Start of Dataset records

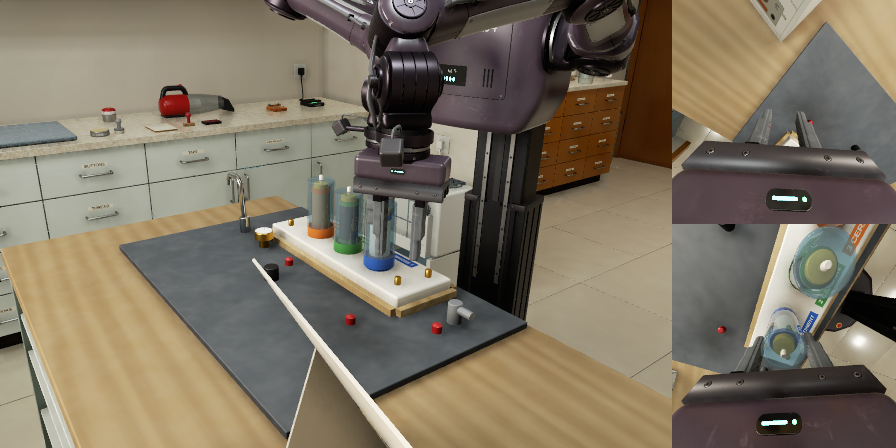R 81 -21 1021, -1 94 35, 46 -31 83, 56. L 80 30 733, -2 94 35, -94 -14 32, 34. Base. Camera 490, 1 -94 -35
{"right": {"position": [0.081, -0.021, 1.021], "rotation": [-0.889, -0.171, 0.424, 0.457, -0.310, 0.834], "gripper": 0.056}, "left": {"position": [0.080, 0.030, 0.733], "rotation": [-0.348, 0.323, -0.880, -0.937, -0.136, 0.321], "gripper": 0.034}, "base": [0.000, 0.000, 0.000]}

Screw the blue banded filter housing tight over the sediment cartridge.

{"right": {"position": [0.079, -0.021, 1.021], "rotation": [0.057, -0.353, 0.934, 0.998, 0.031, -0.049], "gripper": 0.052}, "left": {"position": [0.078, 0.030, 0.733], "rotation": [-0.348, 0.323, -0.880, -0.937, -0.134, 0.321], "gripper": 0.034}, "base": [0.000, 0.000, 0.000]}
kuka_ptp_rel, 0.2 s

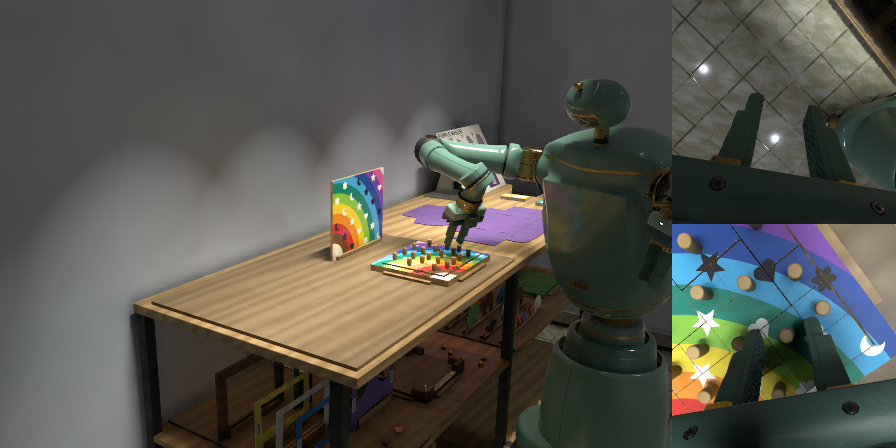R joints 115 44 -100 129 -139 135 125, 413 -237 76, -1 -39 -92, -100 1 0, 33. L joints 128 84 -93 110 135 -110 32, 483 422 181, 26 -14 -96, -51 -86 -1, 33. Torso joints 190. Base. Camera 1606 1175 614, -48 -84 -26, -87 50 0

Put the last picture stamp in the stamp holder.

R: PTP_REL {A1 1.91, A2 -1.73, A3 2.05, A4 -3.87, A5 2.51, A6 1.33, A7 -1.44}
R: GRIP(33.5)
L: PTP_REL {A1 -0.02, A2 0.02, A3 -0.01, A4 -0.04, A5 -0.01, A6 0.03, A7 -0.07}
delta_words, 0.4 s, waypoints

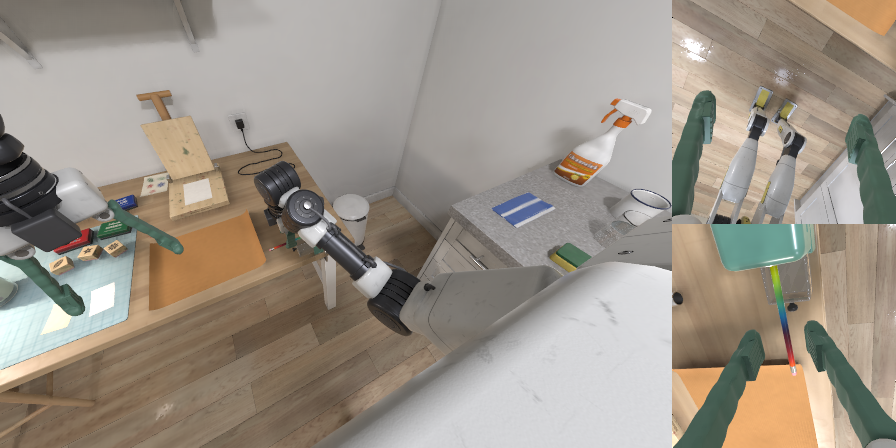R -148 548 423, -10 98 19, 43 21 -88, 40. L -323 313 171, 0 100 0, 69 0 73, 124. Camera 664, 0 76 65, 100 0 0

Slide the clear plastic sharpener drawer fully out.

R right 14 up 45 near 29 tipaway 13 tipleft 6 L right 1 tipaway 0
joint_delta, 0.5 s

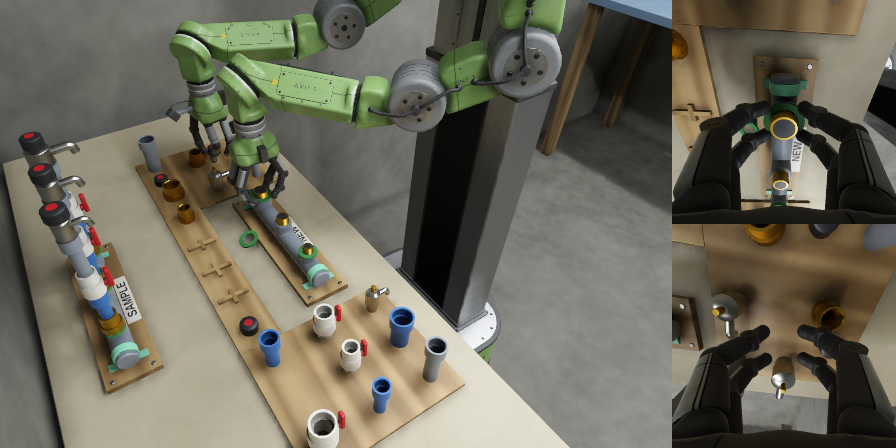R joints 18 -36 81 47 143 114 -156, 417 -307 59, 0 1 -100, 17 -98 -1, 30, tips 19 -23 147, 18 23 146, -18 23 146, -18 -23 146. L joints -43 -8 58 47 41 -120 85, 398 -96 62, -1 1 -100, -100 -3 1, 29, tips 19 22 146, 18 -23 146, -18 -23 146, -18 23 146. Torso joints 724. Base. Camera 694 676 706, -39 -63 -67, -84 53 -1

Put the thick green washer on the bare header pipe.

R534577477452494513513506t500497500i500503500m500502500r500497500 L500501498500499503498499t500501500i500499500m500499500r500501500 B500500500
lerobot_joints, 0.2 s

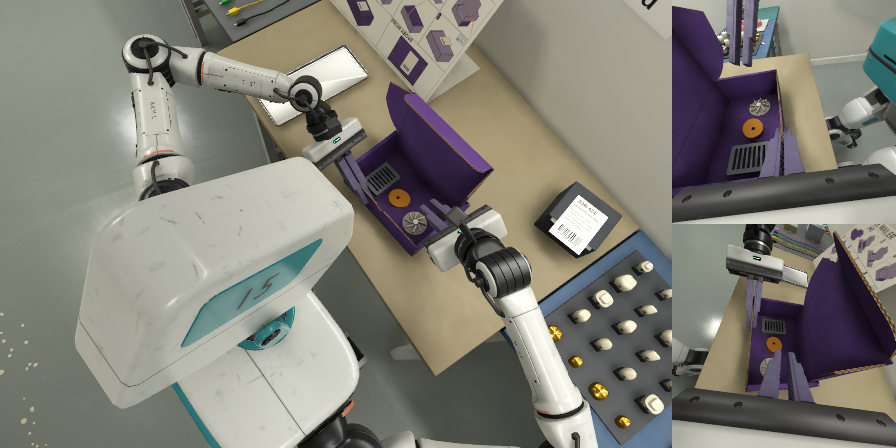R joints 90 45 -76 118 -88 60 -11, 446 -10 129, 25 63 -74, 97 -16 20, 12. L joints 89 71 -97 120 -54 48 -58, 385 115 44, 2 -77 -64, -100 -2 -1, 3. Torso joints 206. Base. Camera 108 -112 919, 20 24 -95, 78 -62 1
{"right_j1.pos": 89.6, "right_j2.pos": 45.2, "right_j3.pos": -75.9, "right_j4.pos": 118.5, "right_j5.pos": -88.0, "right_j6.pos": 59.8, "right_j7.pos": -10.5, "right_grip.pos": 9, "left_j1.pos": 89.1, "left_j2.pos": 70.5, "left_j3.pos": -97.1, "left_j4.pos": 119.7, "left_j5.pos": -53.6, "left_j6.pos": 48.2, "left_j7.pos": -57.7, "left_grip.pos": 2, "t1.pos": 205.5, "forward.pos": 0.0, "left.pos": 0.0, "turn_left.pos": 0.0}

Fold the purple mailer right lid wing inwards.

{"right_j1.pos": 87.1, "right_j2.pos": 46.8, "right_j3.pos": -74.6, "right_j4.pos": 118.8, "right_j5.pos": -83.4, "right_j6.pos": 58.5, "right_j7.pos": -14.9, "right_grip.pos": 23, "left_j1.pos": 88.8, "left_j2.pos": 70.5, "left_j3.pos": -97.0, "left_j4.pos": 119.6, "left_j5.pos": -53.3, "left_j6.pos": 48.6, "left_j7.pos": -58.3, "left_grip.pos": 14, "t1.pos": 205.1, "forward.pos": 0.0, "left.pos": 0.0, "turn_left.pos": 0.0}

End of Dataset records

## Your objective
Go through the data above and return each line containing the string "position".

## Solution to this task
{"right": {"position": [0.081, -0.021, 1.021], "rotation": [-0.889, -0.171, 0.424, 0.457, -0.310, 0.834], "gripper": 0.056}, "left": {"position": [0.080, 0.030, 0.733], "rotation": [-0.348, 0.323, -0.880, -0.937, -0.136, 0.321], "gripper": 0.034}, "base": [0.000, 0.000, 0.000]}
{"right": {"position": [0.079, -0.021, 1.021], "rotation": [0.057, -0.353, 0.934, 0.998, 0.031, -0.049], "gripper": 0.052}, "left": {"position": [0.078, 0.030, 0.733], "rotation": [-0.348, 0.323, -0.880, -0.937, -0.134, 0.321], "gripper": 0.034}, "base": [0.000, 0.000, 0.000]}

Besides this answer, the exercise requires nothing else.